21st February 2017. By Kegan Harrison

In the mid to late 19th century, Cylinder Music Boxes, along with their close cousins Disc Music Boxes, were the only way a household could play ‘recorded’ music. Prior to Thomas Edison’s invention of the Phonograph and later the Gramophone – once seen in every home in the land and now in almost none – music boxes were popular as after-dinner entertainment.

Like all technologies, they were produced at differing levels of quality and complexity to suit budgets and tastes. Today there is a nice simple way for us to tell the wheat from the chaff – count the teeth! Teeth are to music boxes that cylinders are to cars; the more you have the better, as every different note a music box plays requires a tooth. The more teeth, the more notes you can have, which results in better sound definition within the tonal range of the box.

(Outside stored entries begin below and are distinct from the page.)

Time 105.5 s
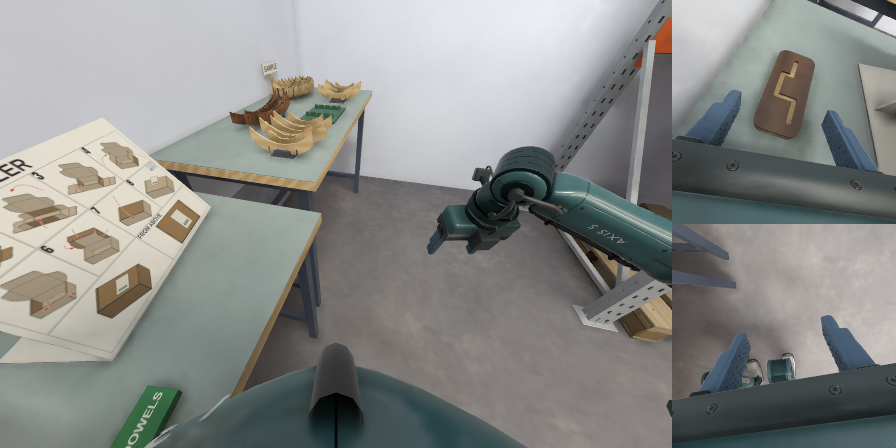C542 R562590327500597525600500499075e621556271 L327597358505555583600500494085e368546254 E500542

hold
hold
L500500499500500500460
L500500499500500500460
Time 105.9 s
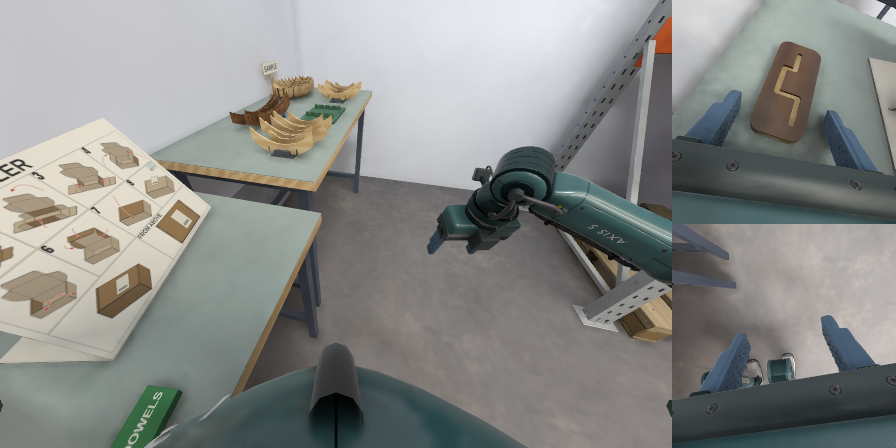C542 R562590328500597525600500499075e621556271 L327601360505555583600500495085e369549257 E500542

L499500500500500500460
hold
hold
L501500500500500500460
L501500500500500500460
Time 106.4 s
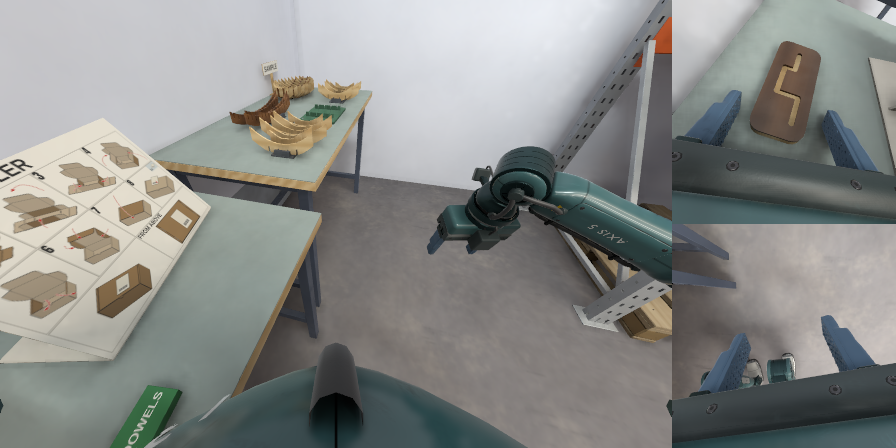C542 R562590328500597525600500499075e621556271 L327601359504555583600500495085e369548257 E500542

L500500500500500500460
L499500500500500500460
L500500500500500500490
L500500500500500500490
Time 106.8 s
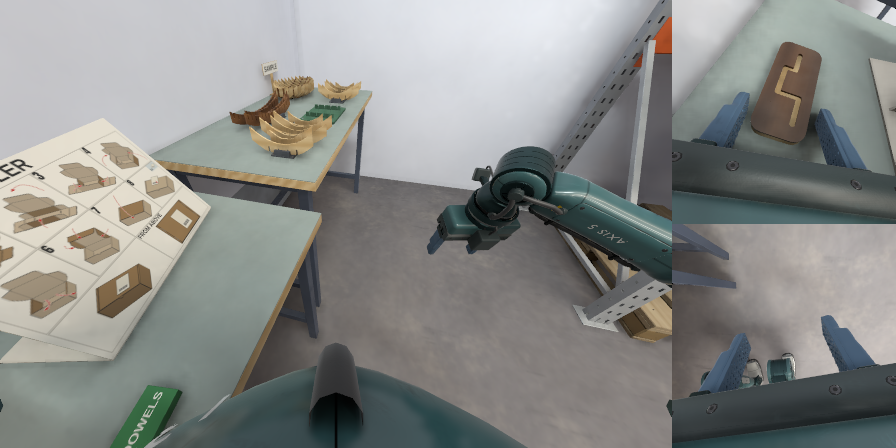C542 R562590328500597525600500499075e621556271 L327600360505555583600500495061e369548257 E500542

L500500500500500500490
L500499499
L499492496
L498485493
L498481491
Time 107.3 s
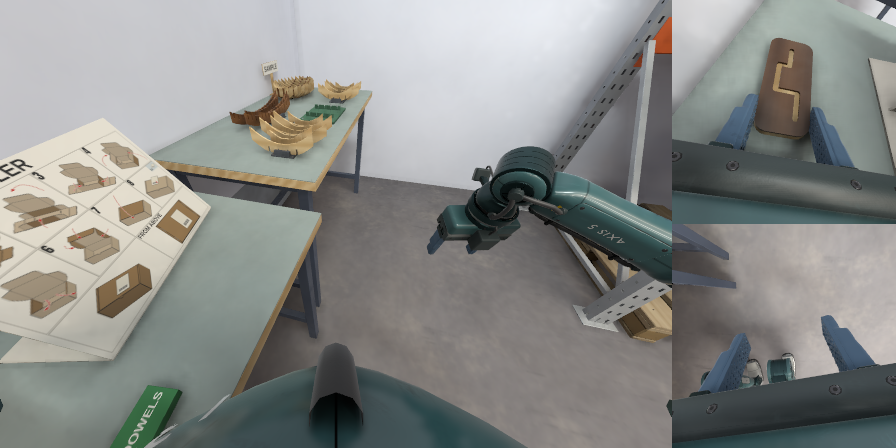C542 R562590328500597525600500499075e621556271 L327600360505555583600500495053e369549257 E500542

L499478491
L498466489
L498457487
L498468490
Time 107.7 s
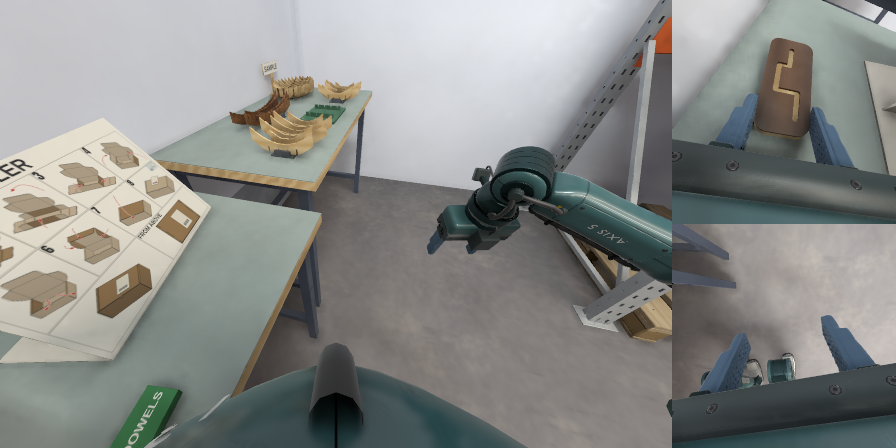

How you can own a piece of music history, whatever your budget:At the simplest end of the scale, we have this Swiss box with a short cylinder (six inches), 56 teeth, and which plays six tunes. This is the Fiat 500 of the Music Box world; a good starter model produced in large numbers for the mass market. It sold for £120.

This mid-range Swiss Music box has a longer cylinder (13 inches), allowing twice as many teeth as the previous example, and which plays eight tunes. It has resisted the temptation of many of its counterparts to add any ‘bling in the form of, quite literally, bells and whistles (drums, percussion blocks and bellow driven organs were also added). This is a sporty BMW without all the add-ons, and sold for £300.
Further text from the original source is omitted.